曲护士无奈地摇了摇头,收拾东西准备离开。
路过我身边时,她停下脚步,弯下腰,语气缓和了许多,带着几分劝慰:“小家伙,听我一句劝,回去吧。我师兄他……有他的苦衷,他是绝对不会收徒的。你还年轻,好好找份工作,安稳过日子,别把心思放在这上面了。”
我抬起头,看着她在夜色中依然美艳动人的面容,倔强地回答:“今天拜不了师,我是不会离开的。”
曲护士长叹了口气,没再说什么,转身骑上单车,身影渐渐消失在夜色中。
恩人则早已钻回了那个简陋的帐篷,再无声息。
时间一分一秒地过去,夜色越来越深。
郊外的夜晚格外寂静,只有风吹过野草的沙沙声和偶尔远处的狗吠。
膝盖从最初的刺痛变得麻木,再到后来的钻心疼痛,冷意顺着地面不断往身体里钻。
但我咬紧牙关,硬撑着。
就在这时,口袋里的手机响了,是芸姨打来的。
“小凡,你在哪呢?怎么这么晚还没回来?担心死我了!”
电话那头,芸姨的声音充满了焦急。
我心里有些过意不去,因为这几天我都没告诉芸姨我跟踪曲护士长的事。
“芸姨,我没事。

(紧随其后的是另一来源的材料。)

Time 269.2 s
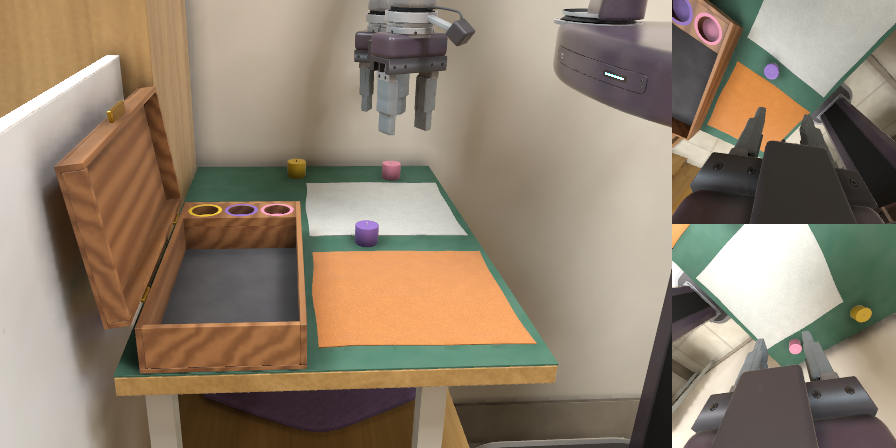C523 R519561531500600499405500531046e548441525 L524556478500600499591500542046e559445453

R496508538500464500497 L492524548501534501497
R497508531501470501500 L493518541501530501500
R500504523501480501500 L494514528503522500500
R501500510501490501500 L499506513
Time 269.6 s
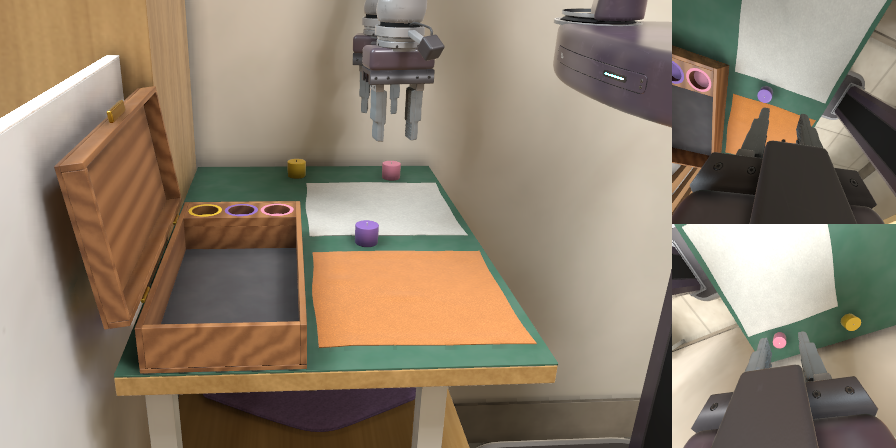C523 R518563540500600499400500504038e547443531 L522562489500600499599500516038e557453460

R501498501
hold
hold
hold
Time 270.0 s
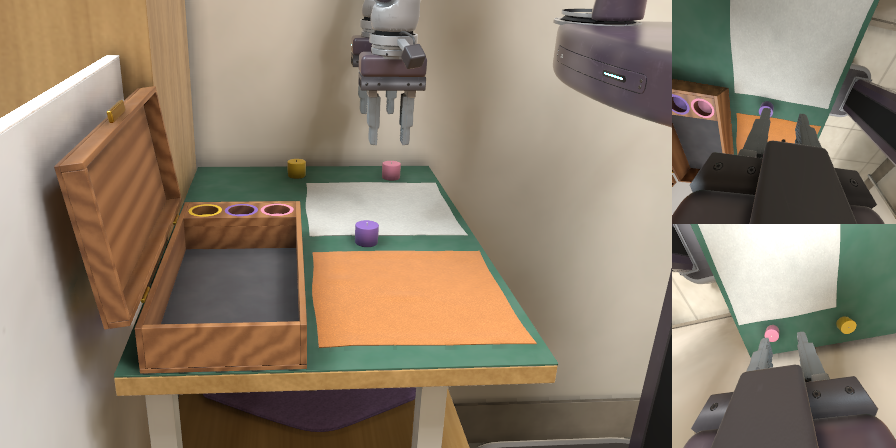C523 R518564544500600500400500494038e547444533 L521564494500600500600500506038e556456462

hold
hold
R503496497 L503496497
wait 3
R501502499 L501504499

今晚店里轮到我值班,我就不回去了,你早点睡,别担心。”
挂了电话,我更坚定了不能走的念头。
一直耗到了后半夜,我感觉自己快要撑不住了,身体又冷又僵,眼皮沉重得直打架。
帐篷里始终没有任何动静,恩人仿佛已经忘了外面还跪着一个人。
就在我身心俱疲,脑袋都有些迷糊的时候,远处的黑暗中,突然出现了两束明亮的车灯。
一辆车由远及近,引擎声在寂静的夜里格外清晰。
车子在我附近缓缓停下,是一辆线条流畅、气质沉稳的黑色宾利。
车上下来三个人。
为首的是一个穿着中山装,戴着金丝眼镜的中年男人,看上去五十岁左右,面容儒雅,气质不凡。
他身后跟着两个身材异常高大魁梧的汉子,都穿着合体的黑色西装,眼神锐利如鹰,站姿笔挺,一看就不是普通人。

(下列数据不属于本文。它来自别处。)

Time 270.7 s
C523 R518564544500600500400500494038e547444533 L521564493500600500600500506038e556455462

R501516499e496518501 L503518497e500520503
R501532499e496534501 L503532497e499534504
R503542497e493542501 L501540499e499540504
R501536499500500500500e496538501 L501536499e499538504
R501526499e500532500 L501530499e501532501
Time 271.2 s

他们一下车就看到了跪在路边的我,脸上都露出了明显的惊讶神色,大概想不通这荒郊野外的,怎么会有个半大小子在这里跪着。
那儒雅中年微微皱了皱眉,随意地摆了摆手。
他身后的一名黑衣汉子立刻会意,大步朝我走来,语气冰冷,不带丝毫感情:“小子,这里不是你待的地方,赶紧离开。”
“我不走。”
我虽然心里有点发怵,但还是硬着头皮回答。
那汉子显然没什么耐心,见我拒绝,直接和另一个同伴一左一右架住我的胳膊,像拎小鸡一样把我从地上提了起来,就要往路边拖。